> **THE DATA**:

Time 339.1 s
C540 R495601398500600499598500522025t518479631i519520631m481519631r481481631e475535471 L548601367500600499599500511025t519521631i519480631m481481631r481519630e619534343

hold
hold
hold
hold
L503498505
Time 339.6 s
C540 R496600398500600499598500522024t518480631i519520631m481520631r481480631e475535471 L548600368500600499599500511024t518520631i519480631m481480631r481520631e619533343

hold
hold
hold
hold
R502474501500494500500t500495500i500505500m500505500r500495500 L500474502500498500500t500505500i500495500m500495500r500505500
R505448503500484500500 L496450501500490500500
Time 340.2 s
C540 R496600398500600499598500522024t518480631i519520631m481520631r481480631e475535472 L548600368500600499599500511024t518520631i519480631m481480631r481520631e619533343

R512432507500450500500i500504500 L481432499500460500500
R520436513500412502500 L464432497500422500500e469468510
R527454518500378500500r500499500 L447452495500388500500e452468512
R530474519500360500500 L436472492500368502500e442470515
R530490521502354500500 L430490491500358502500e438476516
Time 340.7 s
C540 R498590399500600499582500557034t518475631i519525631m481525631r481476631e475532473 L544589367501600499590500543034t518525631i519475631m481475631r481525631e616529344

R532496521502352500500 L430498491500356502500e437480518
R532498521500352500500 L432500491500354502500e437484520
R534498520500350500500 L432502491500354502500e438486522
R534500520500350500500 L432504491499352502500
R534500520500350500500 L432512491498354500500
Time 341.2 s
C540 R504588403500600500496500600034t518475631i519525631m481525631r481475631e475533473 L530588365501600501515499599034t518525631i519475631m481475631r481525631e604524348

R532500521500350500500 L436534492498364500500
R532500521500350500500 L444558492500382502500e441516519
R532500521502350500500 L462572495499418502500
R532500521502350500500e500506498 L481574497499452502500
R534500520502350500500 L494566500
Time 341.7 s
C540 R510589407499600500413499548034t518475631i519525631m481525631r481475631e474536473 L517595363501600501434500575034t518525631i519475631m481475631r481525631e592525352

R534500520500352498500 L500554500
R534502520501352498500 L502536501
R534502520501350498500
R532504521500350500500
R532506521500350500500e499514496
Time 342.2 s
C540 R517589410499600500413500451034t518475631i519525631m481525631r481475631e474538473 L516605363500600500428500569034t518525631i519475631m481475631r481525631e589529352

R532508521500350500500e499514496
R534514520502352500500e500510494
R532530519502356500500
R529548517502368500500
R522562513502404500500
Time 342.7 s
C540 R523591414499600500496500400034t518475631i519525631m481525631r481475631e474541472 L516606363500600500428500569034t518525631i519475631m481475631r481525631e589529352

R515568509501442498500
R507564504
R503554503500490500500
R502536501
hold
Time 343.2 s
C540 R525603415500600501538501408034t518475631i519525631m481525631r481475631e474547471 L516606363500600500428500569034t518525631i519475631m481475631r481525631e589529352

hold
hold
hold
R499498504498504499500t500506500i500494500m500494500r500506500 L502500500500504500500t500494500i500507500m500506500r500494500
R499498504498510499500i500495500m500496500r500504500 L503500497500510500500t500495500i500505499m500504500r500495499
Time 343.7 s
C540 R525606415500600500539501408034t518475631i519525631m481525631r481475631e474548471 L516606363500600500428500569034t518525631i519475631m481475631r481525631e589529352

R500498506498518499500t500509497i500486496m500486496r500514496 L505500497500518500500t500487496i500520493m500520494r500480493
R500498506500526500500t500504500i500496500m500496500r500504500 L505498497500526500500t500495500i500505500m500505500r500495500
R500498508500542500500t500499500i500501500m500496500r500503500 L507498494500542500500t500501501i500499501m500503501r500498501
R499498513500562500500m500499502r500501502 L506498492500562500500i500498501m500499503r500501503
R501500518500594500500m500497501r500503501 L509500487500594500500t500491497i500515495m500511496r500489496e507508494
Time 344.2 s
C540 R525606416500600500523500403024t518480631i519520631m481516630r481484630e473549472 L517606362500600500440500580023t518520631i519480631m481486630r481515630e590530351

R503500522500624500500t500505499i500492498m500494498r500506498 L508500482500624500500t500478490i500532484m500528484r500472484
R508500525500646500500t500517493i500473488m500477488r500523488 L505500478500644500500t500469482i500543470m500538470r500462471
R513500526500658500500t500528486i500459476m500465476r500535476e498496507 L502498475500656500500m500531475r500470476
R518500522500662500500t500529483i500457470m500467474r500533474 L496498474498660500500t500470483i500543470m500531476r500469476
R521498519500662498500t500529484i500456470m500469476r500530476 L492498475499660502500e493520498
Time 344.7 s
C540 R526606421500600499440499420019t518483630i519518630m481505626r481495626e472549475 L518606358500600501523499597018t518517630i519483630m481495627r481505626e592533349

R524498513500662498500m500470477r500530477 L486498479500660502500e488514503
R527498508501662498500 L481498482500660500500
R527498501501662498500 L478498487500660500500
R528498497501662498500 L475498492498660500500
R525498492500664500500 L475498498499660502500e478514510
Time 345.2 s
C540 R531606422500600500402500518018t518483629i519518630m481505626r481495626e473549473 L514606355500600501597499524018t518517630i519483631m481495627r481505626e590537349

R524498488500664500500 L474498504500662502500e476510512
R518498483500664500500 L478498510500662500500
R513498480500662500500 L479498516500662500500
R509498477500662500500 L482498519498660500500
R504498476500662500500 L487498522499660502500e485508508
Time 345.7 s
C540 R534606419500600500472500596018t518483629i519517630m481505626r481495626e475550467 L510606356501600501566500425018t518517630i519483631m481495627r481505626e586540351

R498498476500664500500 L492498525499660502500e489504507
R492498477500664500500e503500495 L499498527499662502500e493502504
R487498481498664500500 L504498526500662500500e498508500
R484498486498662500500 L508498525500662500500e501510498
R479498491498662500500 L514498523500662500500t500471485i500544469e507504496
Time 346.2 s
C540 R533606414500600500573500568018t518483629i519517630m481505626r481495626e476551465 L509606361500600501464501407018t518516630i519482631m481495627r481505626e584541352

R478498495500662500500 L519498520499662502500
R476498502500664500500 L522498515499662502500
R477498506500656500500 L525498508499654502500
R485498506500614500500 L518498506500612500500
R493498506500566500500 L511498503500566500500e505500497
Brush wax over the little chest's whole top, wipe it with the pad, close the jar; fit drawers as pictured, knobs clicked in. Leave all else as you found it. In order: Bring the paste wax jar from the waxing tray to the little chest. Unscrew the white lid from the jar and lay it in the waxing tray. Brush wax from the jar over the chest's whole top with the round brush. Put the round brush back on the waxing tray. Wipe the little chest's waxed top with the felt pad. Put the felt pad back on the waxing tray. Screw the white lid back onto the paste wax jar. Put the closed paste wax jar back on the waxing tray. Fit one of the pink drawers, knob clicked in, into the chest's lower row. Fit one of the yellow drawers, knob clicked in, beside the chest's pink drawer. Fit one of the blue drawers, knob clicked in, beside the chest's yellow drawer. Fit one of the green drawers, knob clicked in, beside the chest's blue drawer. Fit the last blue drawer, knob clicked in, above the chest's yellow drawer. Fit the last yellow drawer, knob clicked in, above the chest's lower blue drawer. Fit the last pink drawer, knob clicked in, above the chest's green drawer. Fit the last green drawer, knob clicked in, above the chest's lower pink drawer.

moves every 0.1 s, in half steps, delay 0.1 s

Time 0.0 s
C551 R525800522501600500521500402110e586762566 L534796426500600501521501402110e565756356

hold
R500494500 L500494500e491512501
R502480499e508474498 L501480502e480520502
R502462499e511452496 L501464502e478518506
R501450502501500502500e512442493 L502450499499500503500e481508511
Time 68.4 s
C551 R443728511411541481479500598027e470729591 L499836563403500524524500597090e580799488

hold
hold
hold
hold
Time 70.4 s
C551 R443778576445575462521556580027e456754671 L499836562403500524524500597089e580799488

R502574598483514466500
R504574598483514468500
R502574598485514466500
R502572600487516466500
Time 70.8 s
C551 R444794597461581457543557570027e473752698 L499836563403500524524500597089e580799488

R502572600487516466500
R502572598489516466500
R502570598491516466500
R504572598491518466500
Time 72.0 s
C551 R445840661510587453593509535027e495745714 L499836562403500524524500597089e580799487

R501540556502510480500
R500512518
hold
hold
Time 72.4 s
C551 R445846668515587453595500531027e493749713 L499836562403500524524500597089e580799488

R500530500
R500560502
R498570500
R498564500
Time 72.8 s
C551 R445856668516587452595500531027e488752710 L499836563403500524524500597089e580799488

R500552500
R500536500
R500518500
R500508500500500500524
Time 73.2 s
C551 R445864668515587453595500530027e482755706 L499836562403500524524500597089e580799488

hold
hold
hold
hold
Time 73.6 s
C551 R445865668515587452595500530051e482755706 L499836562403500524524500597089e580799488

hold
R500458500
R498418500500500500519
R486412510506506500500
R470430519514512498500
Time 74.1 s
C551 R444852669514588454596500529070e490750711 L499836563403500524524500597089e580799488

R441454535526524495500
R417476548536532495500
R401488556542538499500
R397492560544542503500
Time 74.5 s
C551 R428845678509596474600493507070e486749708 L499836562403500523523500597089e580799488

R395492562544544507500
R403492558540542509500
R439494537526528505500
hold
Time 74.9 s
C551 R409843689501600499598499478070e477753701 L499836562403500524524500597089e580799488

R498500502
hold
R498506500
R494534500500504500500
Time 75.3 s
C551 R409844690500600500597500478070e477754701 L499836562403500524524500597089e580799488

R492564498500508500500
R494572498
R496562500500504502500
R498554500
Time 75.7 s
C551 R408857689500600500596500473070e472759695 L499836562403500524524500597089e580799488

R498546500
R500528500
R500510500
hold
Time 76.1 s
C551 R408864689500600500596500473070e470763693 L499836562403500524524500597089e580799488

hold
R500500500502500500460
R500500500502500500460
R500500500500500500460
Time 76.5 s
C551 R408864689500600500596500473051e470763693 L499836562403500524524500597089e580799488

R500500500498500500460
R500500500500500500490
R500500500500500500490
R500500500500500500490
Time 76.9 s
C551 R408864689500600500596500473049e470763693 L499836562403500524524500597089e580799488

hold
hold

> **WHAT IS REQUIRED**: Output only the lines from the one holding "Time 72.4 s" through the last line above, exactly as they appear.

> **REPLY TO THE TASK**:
Time 72.4 s
C551 R445846668515587453595500531027e493749713 L499836562403500524524500597089e580799488

R500530500
R500560502
R498570500
R498564500
Time 72.8 s
C551 R445856668516587452595500531027e488752710 L499836563403500524524500597089e580799488

R500552500
R500536500
R500518500
R500508500500500500524
Time 73.2 s
C551 R445864668515587453595500530027e482755706 L499836562403500524524500597089e580799488

hold
hold
hold
hold
Time 73.6 s
C551 R445865668515587452595500530051e482755706 L499836562403500524524500597089e580799488

hold
R500458500
R498418500500500500519
R486412510506506500500
R470430519514512498500
Time 74.1 s
C551 R444852669514588454596500529070e490750711 L499836563403500524524500597089e580799488

R441454535526524495500
R417476548536532495500
R401488556542538499500
R397492560544542503500
Time 74.5 s
C551 R428845678509596474600493507070e486749708 L499836562403500523523500597089e580799488

R395492562544544507500
R403492558540542509500
R439494537526528505500
hold
Time 74.9 s
C551 R409843689501600499598499478070e477753701 L499836562403500524524500597089e580799488

R498500502
hold
R498506500
R494534500500504500500
Time 75.3 s
C551 R409844690500600500597500478070e477754701 L499836562403500524524500597089e580799488

R492564498500508500500
R494572498
R496562500500504502500
R498554500
Time 75.7 s
C551 R408857689500600500596500473070e472759695 L499836562403500524524500597089e580799488

R498546500
R500528500
R500510500
hold
Time 76.1 s
C551 R408864689500600500596500473070e470763693 L499836562403500524524500597089e580799488

hold
R500500500502500500460
R500500500502500500460
R500500500500500500460
Time 76.5 s
C551 R408864689500600500596500473051e470763693 L499836562403500524524500597089e580799488

R500500500498500500460
R500500500500500500490
R500500500500500500490
R500500500500500500490
Time 76.9 s
C551 R408864689500600500596500473049e470763693 L499836562403500524524500597089e580799488

hold
hold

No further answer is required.